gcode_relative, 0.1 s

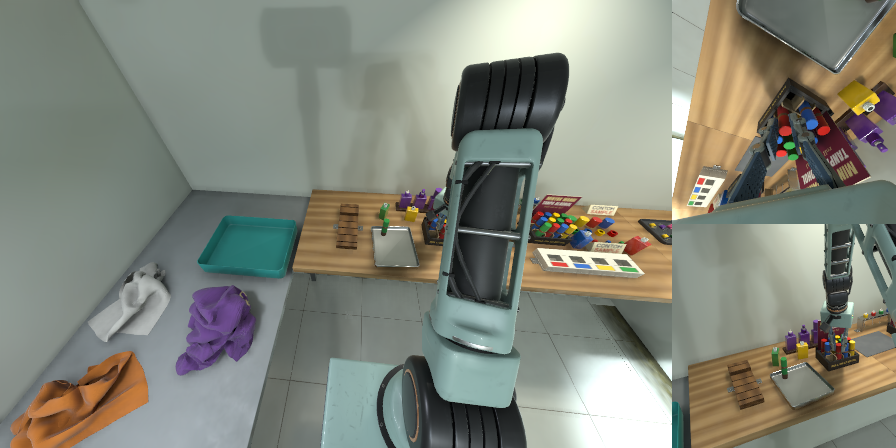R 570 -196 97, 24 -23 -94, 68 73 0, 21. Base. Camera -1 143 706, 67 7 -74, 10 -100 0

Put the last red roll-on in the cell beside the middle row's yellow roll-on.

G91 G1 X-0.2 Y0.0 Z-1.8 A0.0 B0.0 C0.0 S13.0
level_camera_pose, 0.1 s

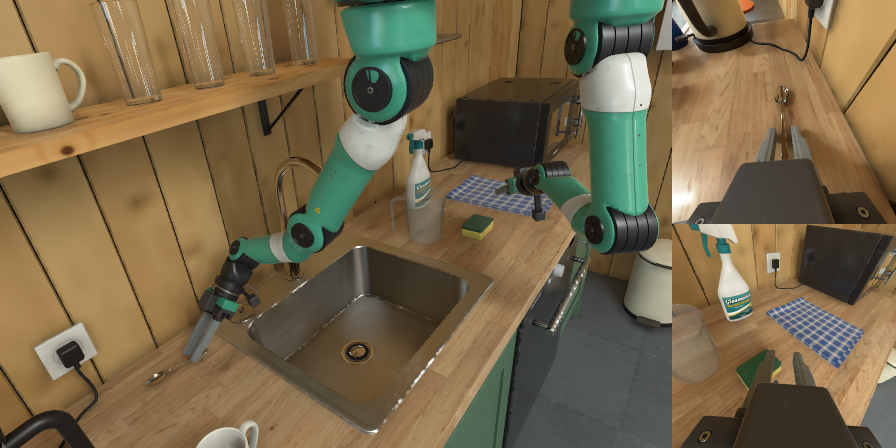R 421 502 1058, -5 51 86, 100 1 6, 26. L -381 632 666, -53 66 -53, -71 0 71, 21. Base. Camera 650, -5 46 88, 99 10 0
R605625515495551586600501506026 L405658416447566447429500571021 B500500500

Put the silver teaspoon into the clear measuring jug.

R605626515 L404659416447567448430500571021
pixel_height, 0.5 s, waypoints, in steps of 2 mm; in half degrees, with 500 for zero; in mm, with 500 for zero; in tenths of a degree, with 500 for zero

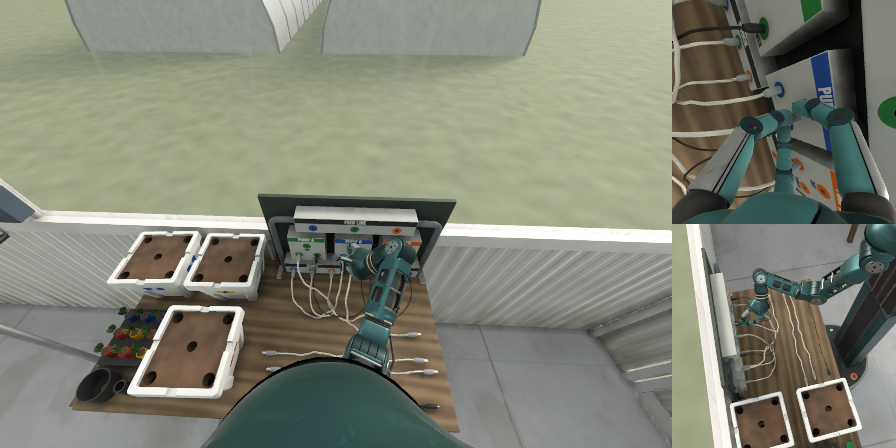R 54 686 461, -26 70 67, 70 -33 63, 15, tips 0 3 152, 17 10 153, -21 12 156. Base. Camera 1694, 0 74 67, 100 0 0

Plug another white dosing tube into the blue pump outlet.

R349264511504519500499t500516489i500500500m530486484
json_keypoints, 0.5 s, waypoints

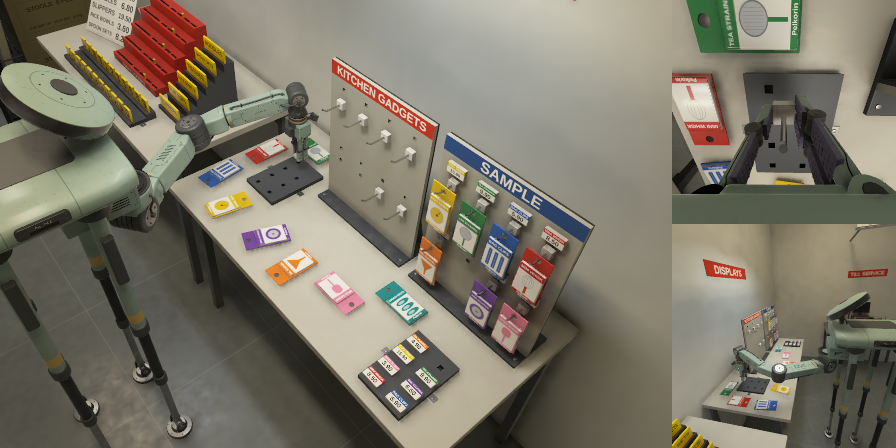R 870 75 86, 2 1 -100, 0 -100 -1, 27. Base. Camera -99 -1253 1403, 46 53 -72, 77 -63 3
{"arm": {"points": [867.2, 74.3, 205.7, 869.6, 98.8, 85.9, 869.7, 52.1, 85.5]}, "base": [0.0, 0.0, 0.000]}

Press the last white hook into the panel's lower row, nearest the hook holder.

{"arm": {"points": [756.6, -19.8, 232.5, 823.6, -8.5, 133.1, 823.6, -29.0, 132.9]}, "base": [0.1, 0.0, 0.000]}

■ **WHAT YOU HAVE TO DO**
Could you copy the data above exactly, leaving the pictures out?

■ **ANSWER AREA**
gcode_relative, 0.1 s

R 570 -196 97, 24 -23 -94, 68 73 0, 21. Base. Camera -1 143 706, 67 7 -74, 10 -100 0

Put the last red roll-on in the cell beside the middle row's yellow roll-on.

G91 G1 X-0.2 Y0.0 Z-1.8 A0.0 B0.0 C0.0 S13.0
level_camera_pose, 0.1 s

R 421 502 1058, -5 51 86, 100 1 6, 26. L -381 632 666, -53 66 -53, -71 0 71, 21. Base. Camera 650, -5 46 88, 99 10 0
R605625515495551586600501506026 L405658416447566447429500571021 B500500500

Put the silver teaspoon into the clear measuring jug.

R605626515 L404659416447567448430500571021
pixel_height, 0.5 s, waypoints, in steps of 2 mm; in half degrees, with 500 for zero; in mm, with 500 for zero; in tenths of a degree, with 500 for zero

R 54 686 461, -26 70 67, 70 -33 63, 15, tips 0 3 152, 17 10 153, -21 12 156. Base. Camera 1694, 0 74 67, 100 0 0

Plug another white dosing tube into the blue pump outlet.

R349264511504519500499t500516489i500500500m530486484
json_keypoints, 0.5 s, waypoints

R 870 75 86, 2 1 -100, 0 -100 -1, 27. Base. Camera -99 -1253 1403, 46 53 -72, 77 -63 3
{"arm": {"points": [867.2, 74.3, 205.7, 869.6, 98.8, 85.9, 869.7, 52.1, 85.5]}, "base": [0.0, 0.0, 0.000]}

Press the last white hook into the panel's lower row, nearest the hook holder.

{"arm": {"points": [756.6, -19.8, 232.5, 823.6, -8.5, 133.1, 823.6, -29.0, 132.9]}, "base": [0.1, 0.0, 0.000]}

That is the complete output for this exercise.